Но Алик с улыбкой пропустил его выпад мимо ушей и терпеливо ждал ответа. Что-то подсказывало что он особенно рад, что его посмертие именно такое, и я его понимал. Отсутствие рая никого не смущало, а вот то что ада нет позволило многим выдохнуть с облегчением. Ведь уйти из жизни непогрешимым может разве что младенец, тут религия шансов не оставляла.

- Не все сразу юноша, - на этом слове Алик крякнул, ему было далеко за шестьдесят и юношей его не называли очень давно, - сейчас вы еще не можете полностью познать то, что я говорю, но вы изменитесь. А пока считайте, что мы вас рекрутировали, на благо нашего уголка вселенной.

Паша начал просыпаться и три нароста на его теле стали уменьшаться и расплываться. Они по-прежнему разговаривали с нами только когда он спит, объясняя это тем, что пока он не готов их увидеть и принять. Мы же остались с мыслями о дальнейших перспективах.

- Мама привет, - Паша открыл глаза, и первой увидел конечно же Марию, меня он называл папой, все остальные были дядями и тётями. Он существенно подрос и сейчас он напоминал пятиклассника, чего не скажешь о Полуноче, который хоть и умственно наверстывал упущенное, но внешне оставался таким же мальчиком лет шести-семи, выше этих рамок он не прыгал, - я заснул,  снова приходили гости?

- Да, мы немного побеседовали с ними, - Мария улыбнулась.

- Встаааавай! - подбежал радостный Полуночь, который уже заскучал по старшему, теперь, брату, - пошли в игровую, дядя Алик показал мне новую игру.

Да, у нас появилась игровая, а также личные комнаты. Паша мог управлять этим пространством по своему усмотрению, стоило его только попросить, особенно сейчас, когда он нас мог понимать.
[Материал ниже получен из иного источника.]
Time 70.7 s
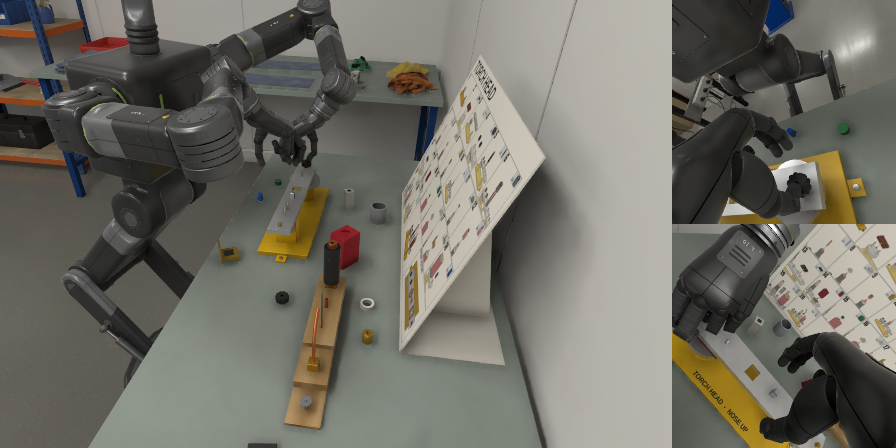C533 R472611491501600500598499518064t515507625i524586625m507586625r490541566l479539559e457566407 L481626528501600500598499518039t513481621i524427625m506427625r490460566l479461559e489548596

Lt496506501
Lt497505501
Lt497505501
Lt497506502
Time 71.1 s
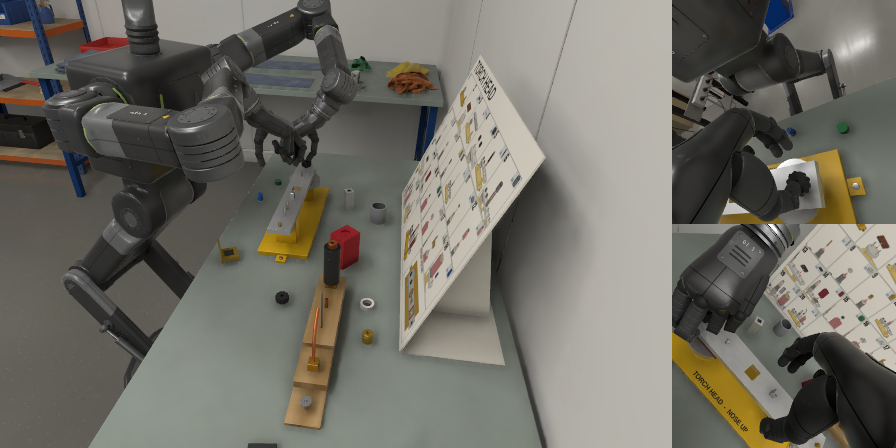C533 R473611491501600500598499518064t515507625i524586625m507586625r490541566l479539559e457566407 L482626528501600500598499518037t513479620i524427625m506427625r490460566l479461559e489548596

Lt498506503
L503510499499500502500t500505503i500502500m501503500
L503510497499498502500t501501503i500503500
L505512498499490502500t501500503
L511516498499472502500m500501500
Вообще мы стойко переносили отсутствие личного пространства, гигиенических потребностей у нас нет, к тому же все взрослые. Но когда появилась возможность, все решили побыть людьми еще какое-то время.
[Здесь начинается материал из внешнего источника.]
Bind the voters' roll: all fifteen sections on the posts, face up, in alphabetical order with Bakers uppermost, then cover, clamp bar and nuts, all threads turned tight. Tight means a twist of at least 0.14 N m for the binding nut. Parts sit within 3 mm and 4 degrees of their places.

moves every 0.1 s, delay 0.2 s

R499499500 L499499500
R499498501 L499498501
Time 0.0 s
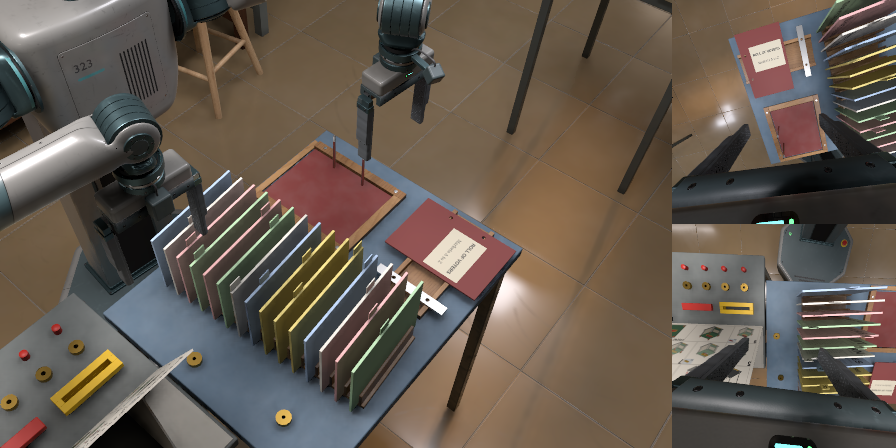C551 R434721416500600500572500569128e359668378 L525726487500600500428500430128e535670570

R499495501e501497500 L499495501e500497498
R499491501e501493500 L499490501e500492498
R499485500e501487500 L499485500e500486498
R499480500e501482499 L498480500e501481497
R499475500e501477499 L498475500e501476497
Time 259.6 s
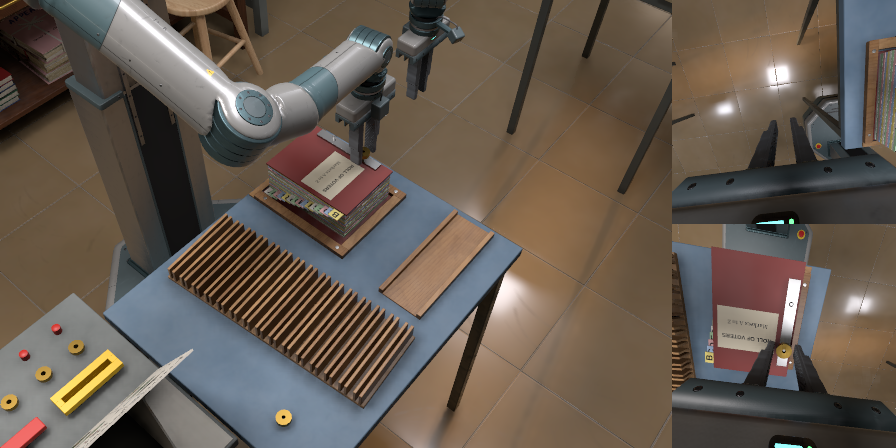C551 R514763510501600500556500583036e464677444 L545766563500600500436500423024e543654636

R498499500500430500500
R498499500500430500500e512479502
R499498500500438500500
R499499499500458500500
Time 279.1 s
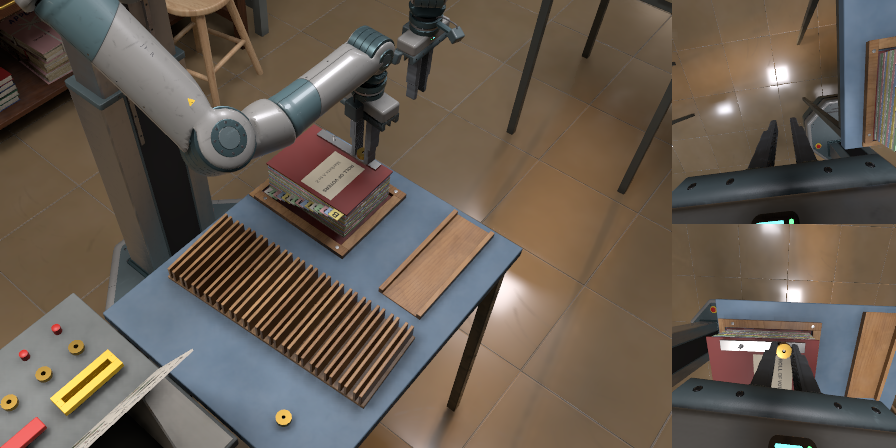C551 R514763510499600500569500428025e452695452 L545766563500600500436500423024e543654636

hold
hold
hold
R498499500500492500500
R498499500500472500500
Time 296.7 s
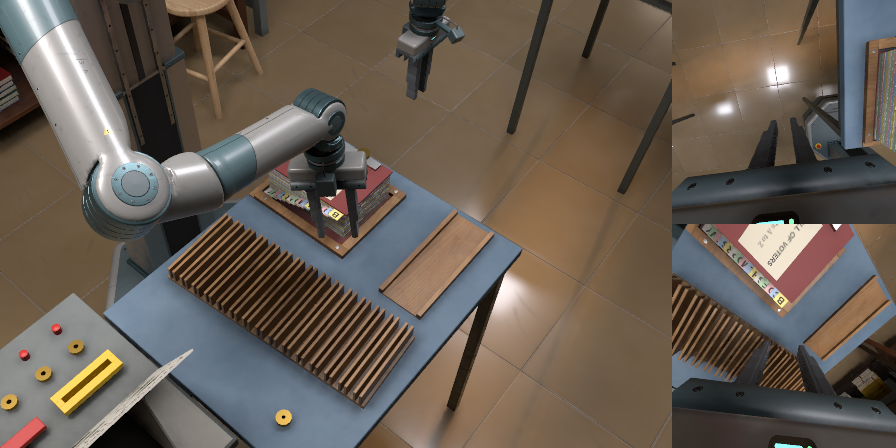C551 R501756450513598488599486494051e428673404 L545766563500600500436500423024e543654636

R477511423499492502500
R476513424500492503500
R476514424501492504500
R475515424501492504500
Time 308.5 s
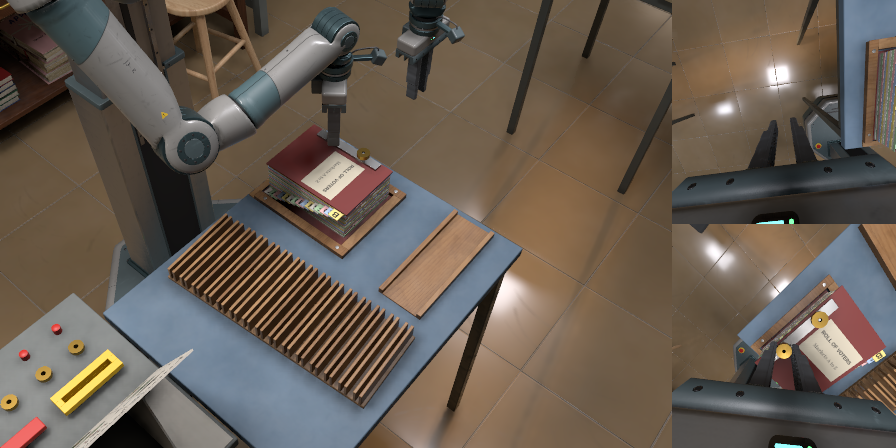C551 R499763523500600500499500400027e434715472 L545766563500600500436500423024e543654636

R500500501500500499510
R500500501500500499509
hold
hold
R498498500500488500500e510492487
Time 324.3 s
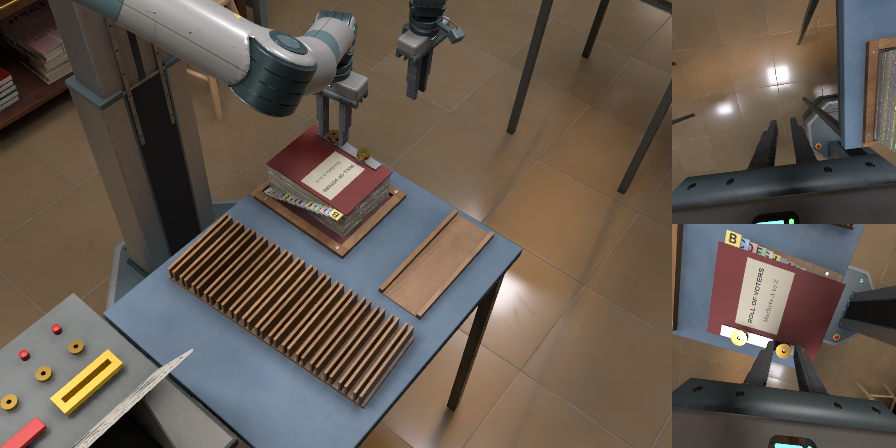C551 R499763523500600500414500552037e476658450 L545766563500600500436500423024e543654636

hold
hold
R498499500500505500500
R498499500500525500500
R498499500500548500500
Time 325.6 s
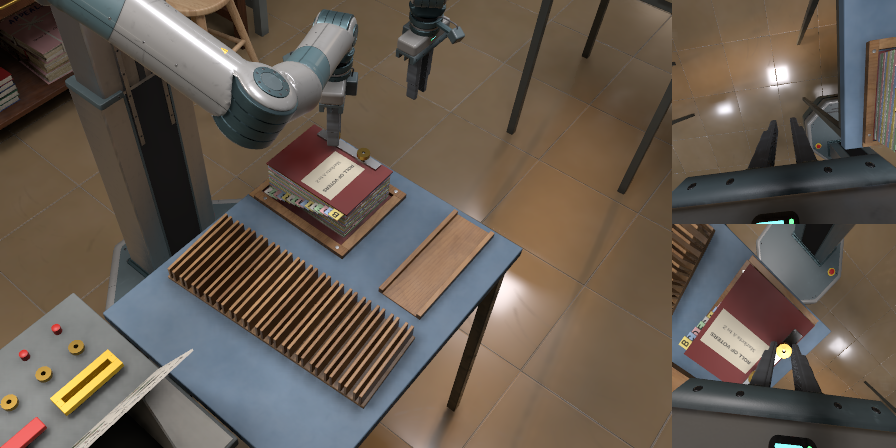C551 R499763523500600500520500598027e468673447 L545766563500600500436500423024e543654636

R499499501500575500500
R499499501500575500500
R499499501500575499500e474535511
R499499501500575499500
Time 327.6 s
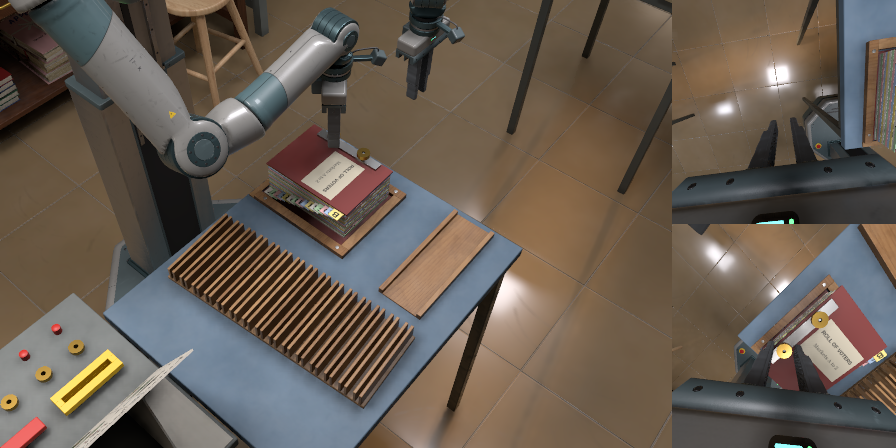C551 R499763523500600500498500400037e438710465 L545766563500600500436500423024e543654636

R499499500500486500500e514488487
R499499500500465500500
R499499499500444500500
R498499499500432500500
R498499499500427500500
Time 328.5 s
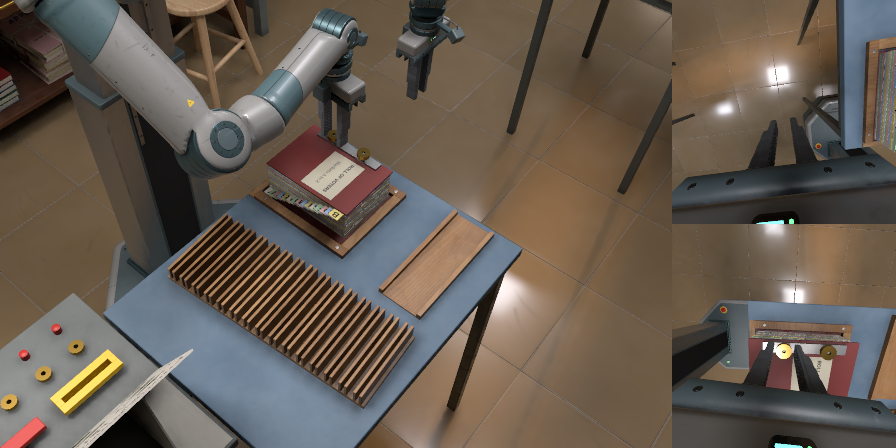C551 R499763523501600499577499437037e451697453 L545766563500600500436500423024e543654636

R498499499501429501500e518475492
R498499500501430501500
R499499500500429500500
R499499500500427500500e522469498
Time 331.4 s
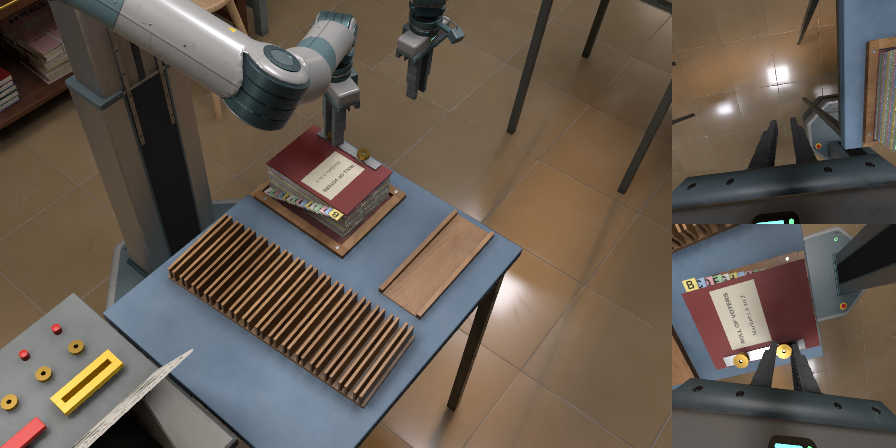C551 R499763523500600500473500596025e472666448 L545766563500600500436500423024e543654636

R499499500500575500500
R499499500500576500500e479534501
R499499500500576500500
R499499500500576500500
- Алик? - насторожилась Мария, - какую?

- Нарды, - бодро отрапортавал Полуночь.

Мария с сомнением покачала головой, но аргументов против этой игры не нашла. Она всегда тщательно фильтровала чему учат пацанов, особенно Алик.

- Оставь, - сказал я, - Алик, кто угодно, но только не тупой, он умен и расчетлив, в конце концов ребятам в жизни может понадобиться любой опыт и от него в процессе игры дети могут его получить.

- Да, я понимаю, но все равно мне как-то боязно, - она мысленно прикоснулась к моей руке, - хотя, казалось бы, чего бояться после смерти?

Она усмехнулась, но как-то натужно. Я мысленно ее приобнял, и она это почувствовала. На самом деле, не то что бы мы прям являлись парой, но мальчики звали нас папой и мамой и мы по инерции приняли на себя эту роль. Сейчас это больше походило на здоровые отношения после развода, когда ни у кого нет претензий друг к другу, но есть любовь к детям. Дар, который находит не многих. Когда не было суда по разделу имущества и детей, когда никто не говорил гадости в компании общих друзей. Когда в любой момент готов прийти на помощь несмотря на приставку - бывший, бывшая. А сейчас мы тянулись друг другу особенно сильно. Мы уже много раз делили боль друг друга, когда принимали на себя мучения Паши, что приносил большой парень. По негласному согласию мы решили, что занимать тело Паши во время мучений дело мужчин и сейчас подходила моя очередь. О первом разе я мало что помнил – черное отчаяние с привкусом унижения. Двигаться я не мог, в маленьком теле было тесно и трудно думать. Большой парень в мою смену орудовал сам. Как хирург я оценил злую иронию, когда он достал кейс с инструментами для вскрытия.